Pour autant, les documents comptables que nous nous sommes procurés témoignent d’un certain
embonpoint. La masse salariale pèse 3,748 millions d’euros (charges sociales comprises) en 2017. En 2019,
elle grimpe à 4,770 millions d’euros. En 2016, le salaire du président de The Camp - il s’appelle alors
Frédéric Chevalier - s’élève à 420 000 euros net (35 000 euros net mensuels). Il n’est plus « que » de
287 281 euros net (23 940 euros nets mensuels) en 2017. Et il baisse encore de 63 % en 2018 pour se fixer à
105 000 euros net (8 750 euros net, tout de même), avec l’arrivée d’Olivier Mathiot. Ce qui reste confortable
pour un « non exécutif » dans une boîte aux résultats catastrophiques et sous perfusion d’argent public.
D’autant que certains reprochent mezza voce à l’ex-président de France Digitale de ne pas avoir su attirer les
investisseurs qu’il devait faire venir.
Curieusement, les mentions relatives à la rémunération de la présidence n’apparaissent plus dans les
comptes déposés pour l’exercice 2019. Olivier Mathiot l’exerce au titre de Math invest, sa société...
spécialisée dans la production de films pour le cinéma, à qui elle a été confiée. Interrogé par Blast, il
explique qu’elle n’est plus que de « 60 000 euros annuels » « depuis 2019 ». Parce « [qu’]il s’agit
d’accompagner les efforts de chacun », complète-t-il.
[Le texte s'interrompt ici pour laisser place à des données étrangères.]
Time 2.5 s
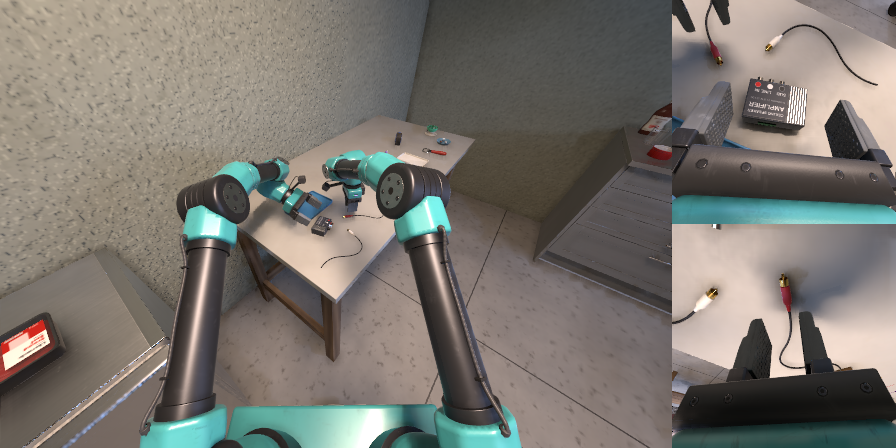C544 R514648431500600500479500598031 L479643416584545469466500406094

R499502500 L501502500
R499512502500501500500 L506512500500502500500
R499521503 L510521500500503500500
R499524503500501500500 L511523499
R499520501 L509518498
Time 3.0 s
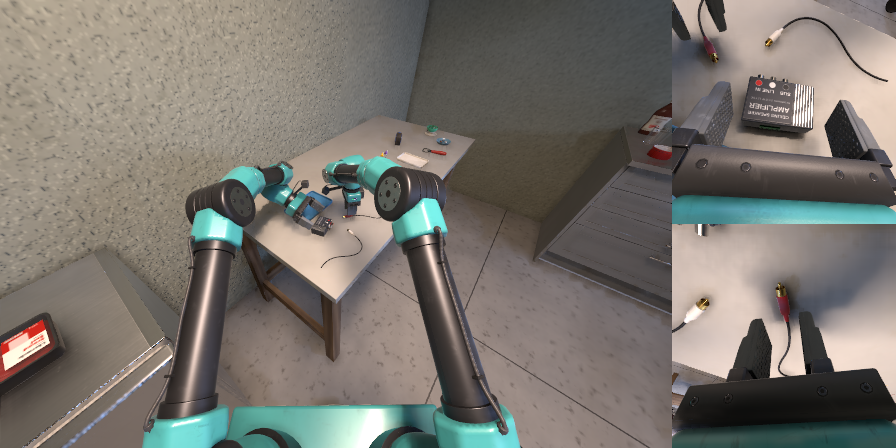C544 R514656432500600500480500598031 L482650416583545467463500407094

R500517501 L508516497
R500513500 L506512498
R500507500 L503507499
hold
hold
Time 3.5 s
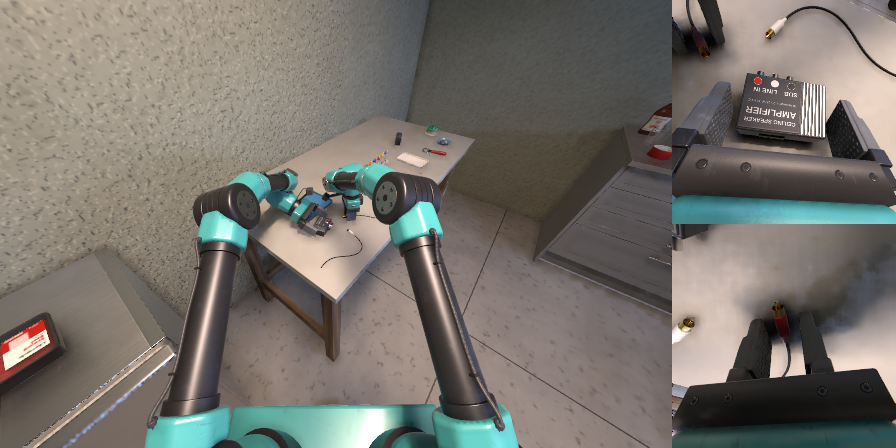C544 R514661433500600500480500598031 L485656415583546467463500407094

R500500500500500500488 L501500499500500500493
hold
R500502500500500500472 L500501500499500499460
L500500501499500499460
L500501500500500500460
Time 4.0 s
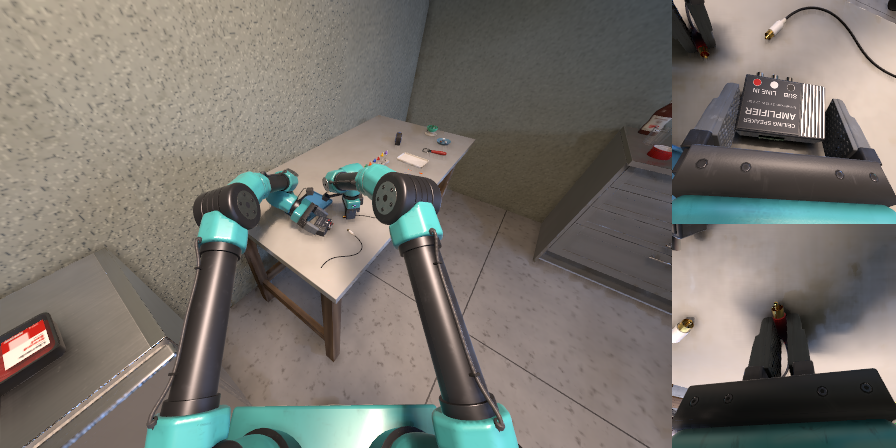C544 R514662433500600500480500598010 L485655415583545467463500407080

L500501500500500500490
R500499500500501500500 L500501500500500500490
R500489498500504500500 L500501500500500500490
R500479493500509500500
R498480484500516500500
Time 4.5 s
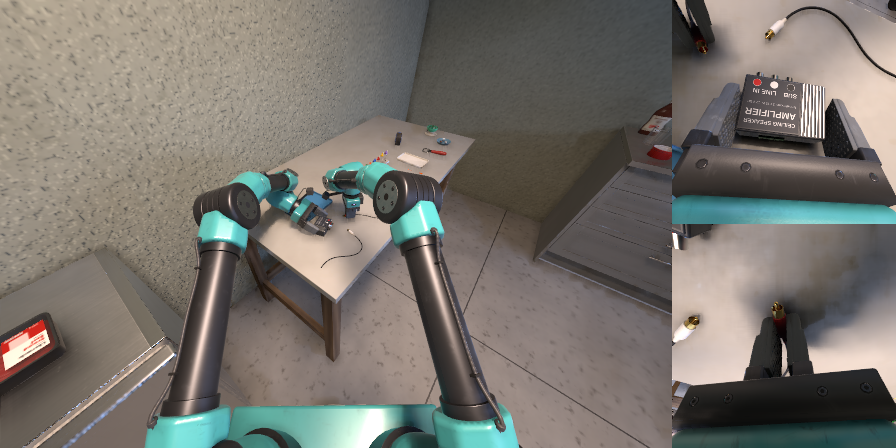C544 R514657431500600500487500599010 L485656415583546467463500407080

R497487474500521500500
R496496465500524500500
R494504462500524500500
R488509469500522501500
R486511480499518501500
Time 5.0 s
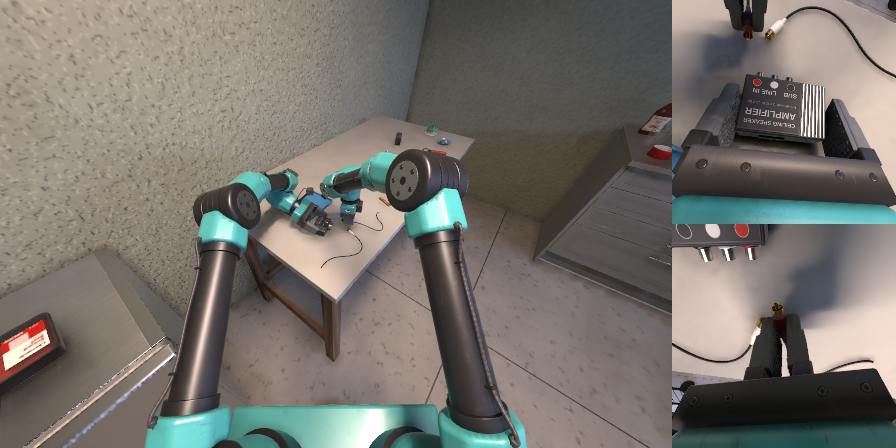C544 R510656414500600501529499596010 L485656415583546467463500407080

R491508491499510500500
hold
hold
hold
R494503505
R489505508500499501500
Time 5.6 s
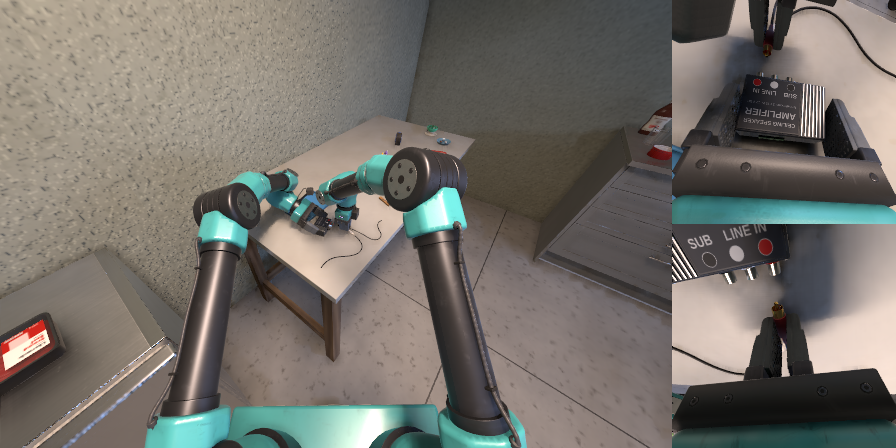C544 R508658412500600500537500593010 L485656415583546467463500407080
Il nous a aussi assuré ne toucher aucune autre
rémunération en lien avec The Camp – par exemple au titre d’une activité de consultant.
Si aucun document officiel ne permet de le vérifier (The Camp n’ayant pas publié ses comptes en 2020), la
façon dont la rémunération du président s’est effondrée depuis 2016 témoigne a minima d’un décrochage
inquiétant.
La vie de The Camp prolongée après le jugement de conciliation du 16 février (tribunal de commerce d’Aix)
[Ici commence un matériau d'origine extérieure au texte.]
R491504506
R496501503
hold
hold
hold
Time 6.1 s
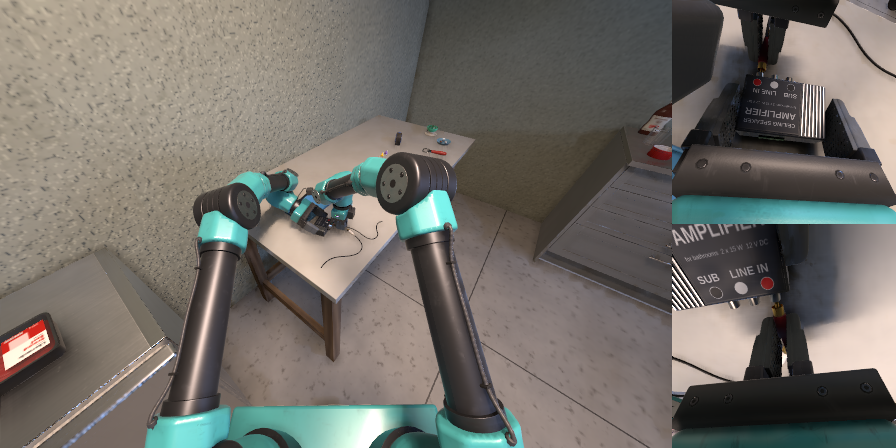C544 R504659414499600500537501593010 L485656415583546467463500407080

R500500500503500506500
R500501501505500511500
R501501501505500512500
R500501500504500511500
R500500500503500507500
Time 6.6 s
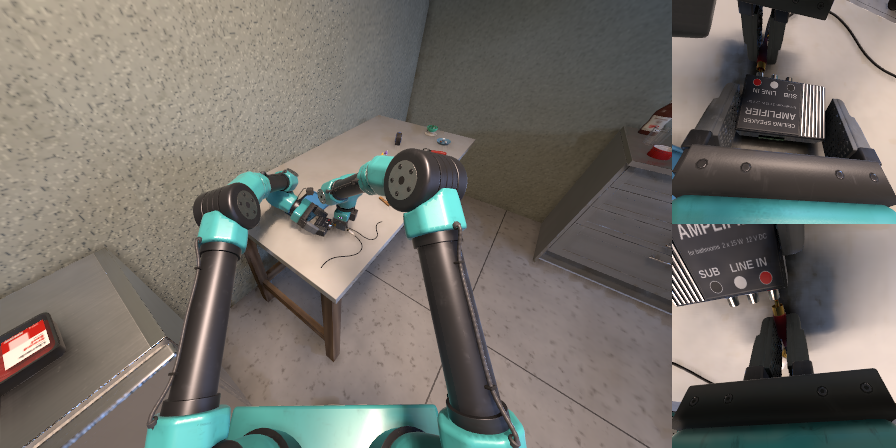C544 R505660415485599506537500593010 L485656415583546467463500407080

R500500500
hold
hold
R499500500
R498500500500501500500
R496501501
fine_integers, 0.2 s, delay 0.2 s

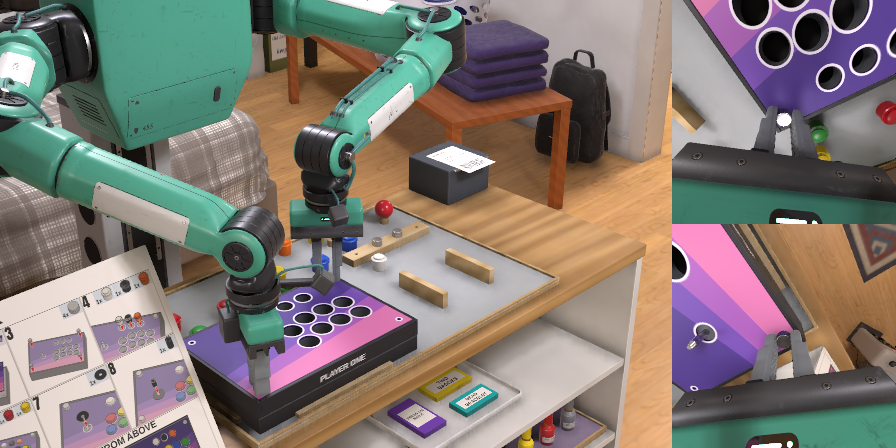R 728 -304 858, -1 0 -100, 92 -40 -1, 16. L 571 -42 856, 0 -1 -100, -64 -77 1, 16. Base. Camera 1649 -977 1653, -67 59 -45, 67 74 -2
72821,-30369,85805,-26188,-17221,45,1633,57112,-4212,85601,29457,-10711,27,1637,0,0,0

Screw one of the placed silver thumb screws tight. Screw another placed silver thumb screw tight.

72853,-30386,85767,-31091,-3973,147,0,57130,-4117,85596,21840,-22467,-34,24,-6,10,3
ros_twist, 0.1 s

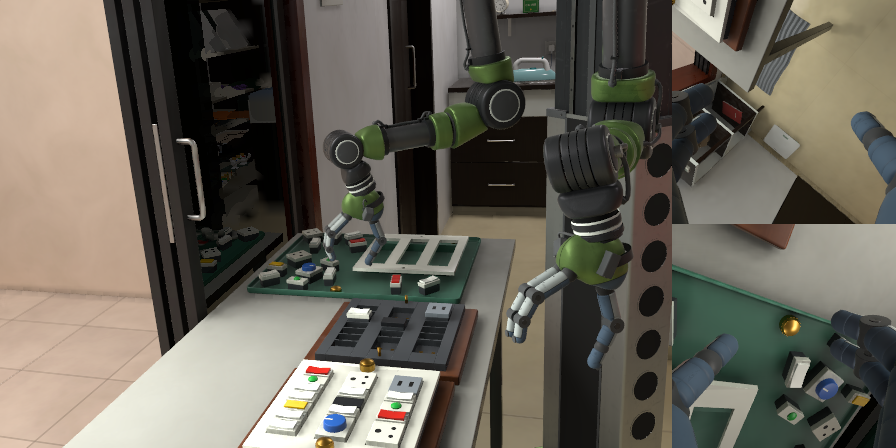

– qui acte pour mémoire la poursuite de l’activité de la société d’exploitation -, une nouvelle page peut-elle
s’écrire ? Le projet va-t-il enfin décoller pour flotter au même niveau que les discours qui ont présidé à sa
naissance ?

Futur incertain

En off, beaucoup de proches du dossier confient leur pessimisme, laissant entendre qu’on n’a fait que
repousser l’échéance. Malgré tout, si ces belles promesses ont une chance un jour de se réaliser, ce pourrait
être sans Olivier Mathiot. L’auteur de « 40 Nuances de Next » (une série de podcast sur les champions de la
tech française) est donné partant en mai. Franchement pas mécontent de lui, l’actuel président du truc du
futur dément à Blast un éventuel départ : « Je ne sais pas d’où viennent ces rumeurs. Je n’ai pas besoin de
partir pour l’instant car c’est justement une présidence non exécutive, qui ne demande pas la même
implication qu’une direction générale opérationnelle, qui elle est assurée par Patrice Ceccaldi. »
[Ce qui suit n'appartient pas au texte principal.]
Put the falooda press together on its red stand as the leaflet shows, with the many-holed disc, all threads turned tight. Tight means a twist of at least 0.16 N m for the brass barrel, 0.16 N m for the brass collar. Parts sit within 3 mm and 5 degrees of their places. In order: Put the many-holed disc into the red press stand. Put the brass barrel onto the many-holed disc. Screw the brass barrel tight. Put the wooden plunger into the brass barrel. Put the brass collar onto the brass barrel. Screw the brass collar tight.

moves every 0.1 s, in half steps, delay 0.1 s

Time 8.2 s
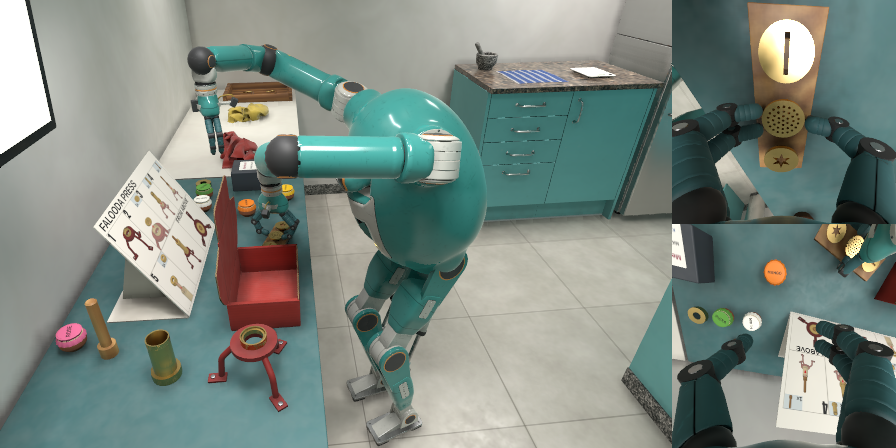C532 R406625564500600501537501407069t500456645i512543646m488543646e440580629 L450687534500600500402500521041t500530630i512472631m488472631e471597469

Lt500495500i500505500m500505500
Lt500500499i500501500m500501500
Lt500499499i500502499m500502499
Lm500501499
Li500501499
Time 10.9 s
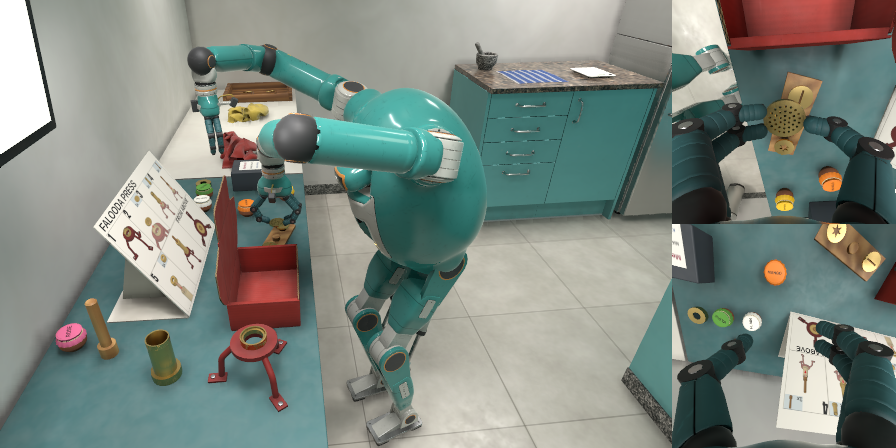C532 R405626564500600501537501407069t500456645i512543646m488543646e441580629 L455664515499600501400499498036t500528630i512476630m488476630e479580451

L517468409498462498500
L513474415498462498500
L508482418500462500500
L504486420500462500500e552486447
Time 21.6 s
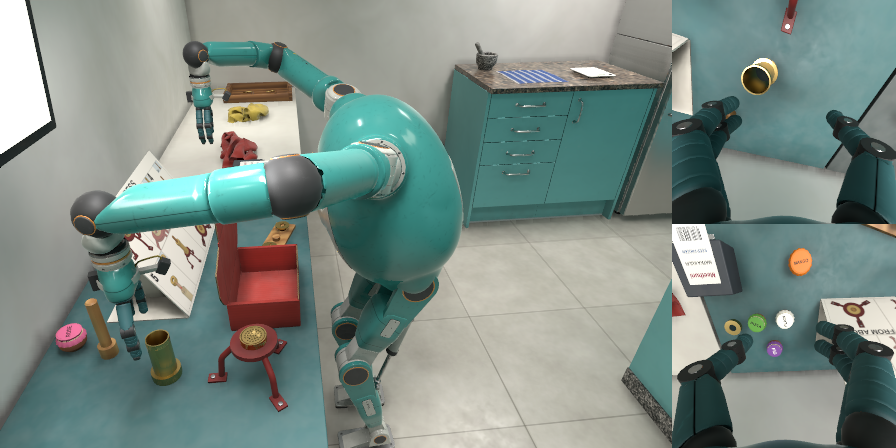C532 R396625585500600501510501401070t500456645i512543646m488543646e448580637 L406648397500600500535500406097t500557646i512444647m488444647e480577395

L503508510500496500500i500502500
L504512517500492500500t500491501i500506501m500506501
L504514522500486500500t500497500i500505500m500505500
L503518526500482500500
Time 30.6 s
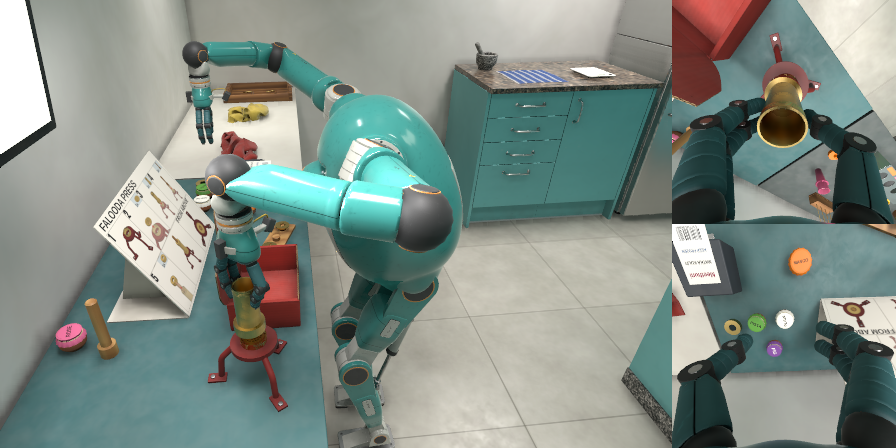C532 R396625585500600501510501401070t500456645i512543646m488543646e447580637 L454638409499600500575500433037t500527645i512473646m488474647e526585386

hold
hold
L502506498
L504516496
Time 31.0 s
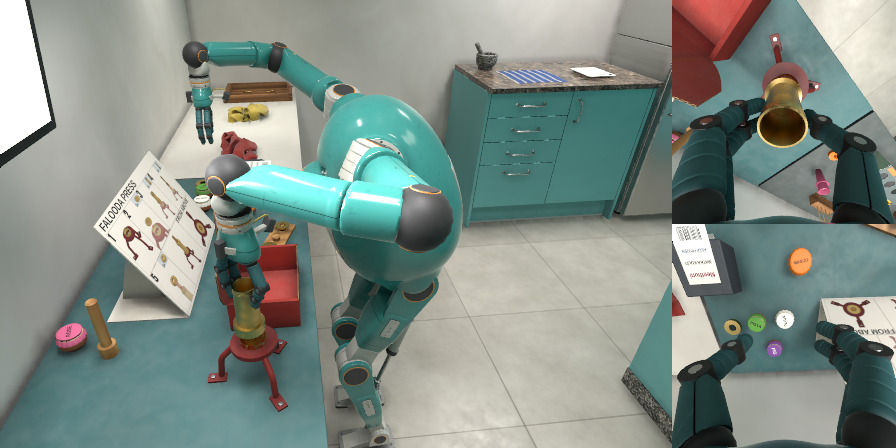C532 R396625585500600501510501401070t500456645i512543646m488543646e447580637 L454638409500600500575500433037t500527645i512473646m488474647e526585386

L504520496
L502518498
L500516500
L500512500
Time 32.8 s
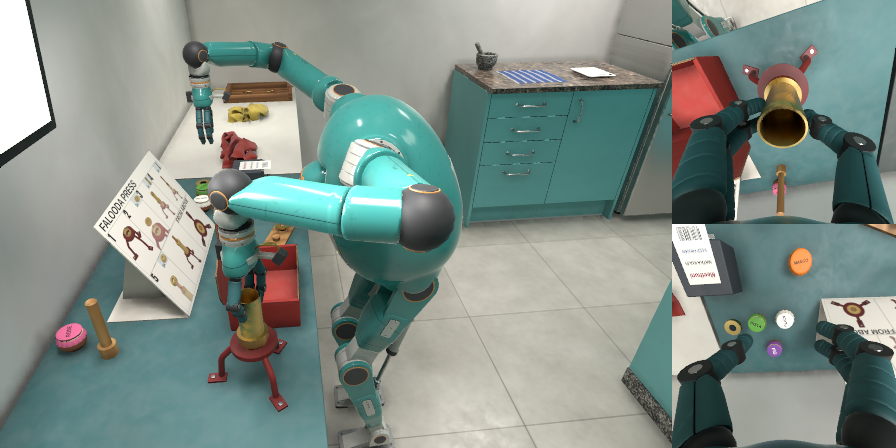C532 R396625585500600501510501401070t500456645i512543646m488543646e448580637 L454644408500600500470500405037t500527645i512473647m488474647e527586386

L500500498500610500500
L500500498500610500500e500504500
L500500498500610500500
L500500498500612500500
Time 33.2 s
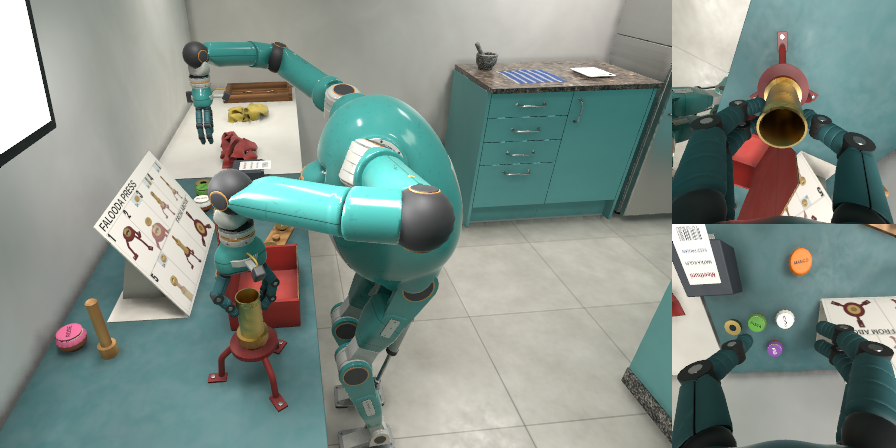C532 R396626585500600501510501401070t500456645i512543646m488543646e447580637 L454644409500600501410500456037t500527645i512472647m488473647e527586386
L’intéressé vient pourtant d’être recruté comme directeur général de 2050, un nouveau fond
d’investissement aux ambitions affichées. Une nouvelle étape sur un parcours en marche vers le futur, à la
vitesse de la lumière. A cette vive allure pas sûr qu’Olivier Mathiot ait le temps d’apercevoir, de tout là -haut,
le crash annoncé. Quelque part, sur terre, en Provence.
Au milieu de la garrigue. Là où dort aujourd’hui un mirage.